Illustratively, with a corresponding distance l of the i-th network layer_iThe description is given for the sake of example. When determining the preset distance threshold Th for comparison, a specific value of the preset distance threshold may be determined according to actual conditions or experience, for example. Specifically, the distance l corresponding to the i-th network layer_iFor example, the cosine distance is used, and in order to ensure that data output by an i-layer network layer in the neural network to be deployed is substantially consistent with a standard network, a preset distance threshold Th may be set to be 0.99. Here, the distance may represent similarity of network layers, for example, and if data corresponding to the distance is large, the two network layers may be considered to be more similar. If the distance l is_iIf the value is less than 0.99, the i-th network layer can be considered as an alternative network layer which may need to be adjusted; if the distance l is_iIf the number of the i-th layer is greater than or equal to 0.99, the i-th layer can be considered as a network layer which does not need to be adjusted, i.e. as a network layer without errors in configuration.

For other network layers in the neural network to be deployed, it can be determined whether other network layers are alternative network layers according to a similar manner as for whether the i-th network layer can be used as an alternative network layer in the above example. In a possible case, because there is a problem in the configuration of a network layer of the neural network to be deployed, the difference between the first result data output by the layer and the corresponding second result data is large (that is, the distance corresponding to the layer network layer is large), which may cause that a network with correct subsequent configuration cannot obtain result data with a small difference from the second result data when the first result data is continuously processed, and therefore, in order to more clearly locate a network layer with a configuration error, a target network layer may be determined from the alternative network layers based on the positions of the alternative network layers in the neural network to be deployed.

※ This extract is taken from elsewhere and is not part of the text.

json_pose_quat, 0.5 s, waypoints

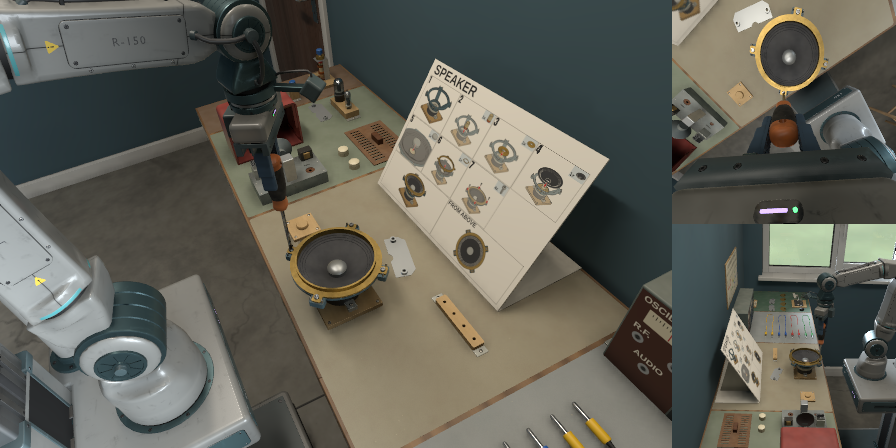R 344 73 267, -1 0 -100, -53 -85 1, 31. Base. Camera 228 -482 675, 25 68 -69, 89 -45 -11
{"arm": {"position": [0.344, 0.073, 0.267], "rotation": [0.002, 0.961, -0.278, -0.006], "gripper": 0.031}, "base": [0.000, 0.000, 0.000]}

Specifically, when the target network layer is determined from the candidate network layers, for example, a first network layer in the candidate network layers may be directly used as the target network layer. For example, when the alternative network layers include i-th to n-th layers, the i-th network layer may be a target network layer, for example.

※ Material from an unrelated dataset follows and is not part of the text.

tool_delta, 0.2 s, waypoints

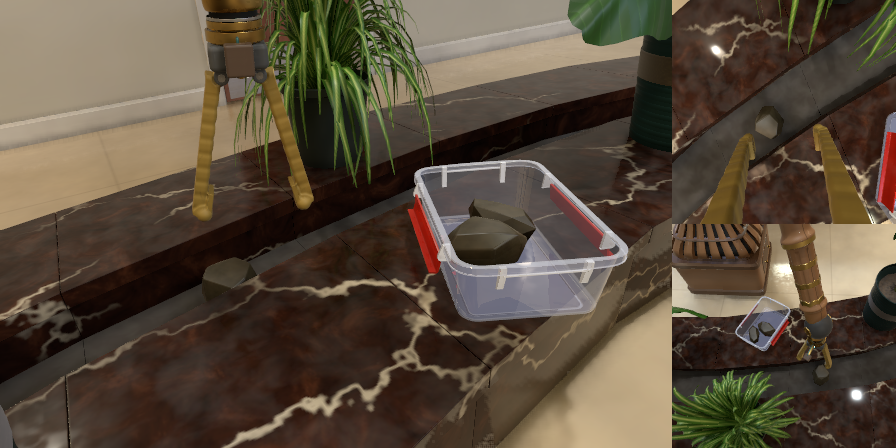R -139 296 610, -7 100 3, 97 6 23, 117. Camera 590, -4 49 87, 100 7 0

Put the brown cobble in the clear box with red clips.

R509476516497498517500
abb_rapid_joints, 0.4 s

In another embodiment of the present disclosure, after determining the target network layer, the target network layer may be adjusted, for example, to obtain the target neural network.

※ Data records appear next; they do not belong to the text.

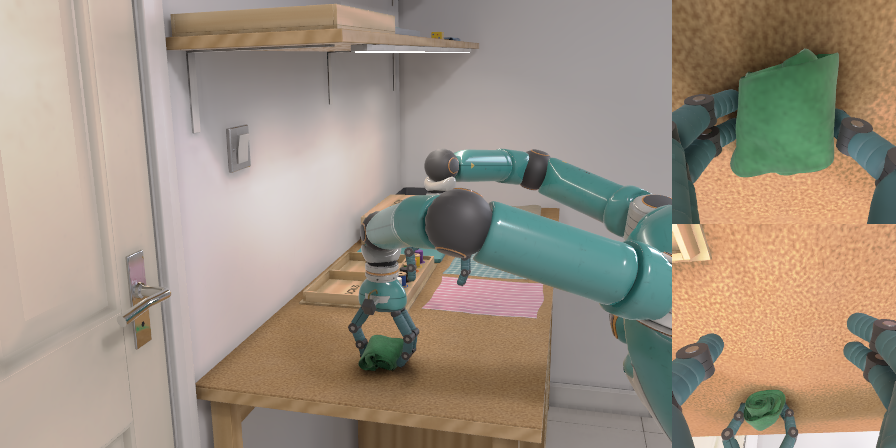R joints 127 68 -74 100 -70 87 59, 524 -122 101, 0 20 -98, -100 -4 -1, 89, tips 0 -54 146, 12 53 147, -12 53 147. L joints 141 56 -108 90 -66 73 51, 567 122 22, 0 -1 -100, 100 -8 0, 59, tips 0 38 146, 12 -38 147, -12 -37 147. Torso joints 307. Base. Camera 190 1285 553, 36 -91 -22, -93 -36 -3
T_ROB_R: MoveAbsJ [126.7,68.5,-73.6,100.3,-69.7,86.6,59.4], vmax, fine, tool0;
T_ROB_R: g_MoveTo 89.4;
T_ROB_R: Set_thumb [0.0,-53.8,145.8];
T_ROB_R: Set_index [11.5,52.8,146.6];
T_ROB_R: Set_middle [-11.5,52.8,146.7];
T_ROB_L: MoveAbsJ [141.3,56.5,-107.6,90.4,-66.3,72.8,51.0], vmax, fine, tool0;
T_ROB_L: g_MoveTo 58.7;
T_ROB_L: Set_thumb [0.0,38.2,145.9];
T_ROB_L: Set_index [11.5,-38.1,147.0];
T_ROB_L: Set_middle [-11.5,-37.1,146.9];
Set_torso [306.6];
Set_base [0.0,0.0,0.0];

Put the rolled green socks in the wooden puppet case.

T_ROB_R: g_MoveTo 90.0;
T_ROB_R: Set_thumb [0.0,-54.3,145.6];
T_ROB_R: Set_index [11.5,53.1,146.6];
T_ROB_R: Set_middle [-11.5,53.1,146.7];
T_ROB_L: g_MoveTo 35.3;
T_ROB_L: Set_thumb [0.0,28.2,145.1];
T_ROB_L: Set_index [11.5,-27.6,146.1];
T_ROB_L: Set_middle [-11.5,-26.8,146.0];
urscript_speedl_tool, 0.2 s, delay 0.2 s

In a specific implementation, when determining the target neural network, for example, the following manner may be adopted: randomly generating first test data input to the target network layer; processing second verification data by using the neural network to be deployed under the hardware environment of the neural network to be deployed to obtain fourth result data corresponding to a previous network layer of the target network layer; taking the fourth result data as second test data, and testing the target network layer by using the first test data and the second test data to obtain a test result; and adjusting the target network layer based on the test result to obtain the target neural network.

For example, after the test result is determined, for example, an operator that may be abnormal in the target network layer may be reversely deduced according to the test result, and the operator that may be abnormal is adjusted, so as to achieve the purpose of adjusting the target network layer. After one adjustment, for example, the above manner may be repeated to determine new first test data, so as to determine whether the target network layer is adjusted by the correct operator according to the new test result.

In determining the first test data input to the target network layer, the first test data may be determined based on input data of the target network layer when data is actually processed, for example. For example, when the target network layer is a first network layer in the neural network to be deployed, the first test data input to the target layer may be obtained in a manner similar to the determination of the first verification data in S102. When the target network layer is another layer network layer in the neural network to be deployed, the first test data input to the target network layer may randomly generate another data similar in type and structure as the first test data according to the first result data corresponding to the previous network layer of the target network layer of the layer, for example.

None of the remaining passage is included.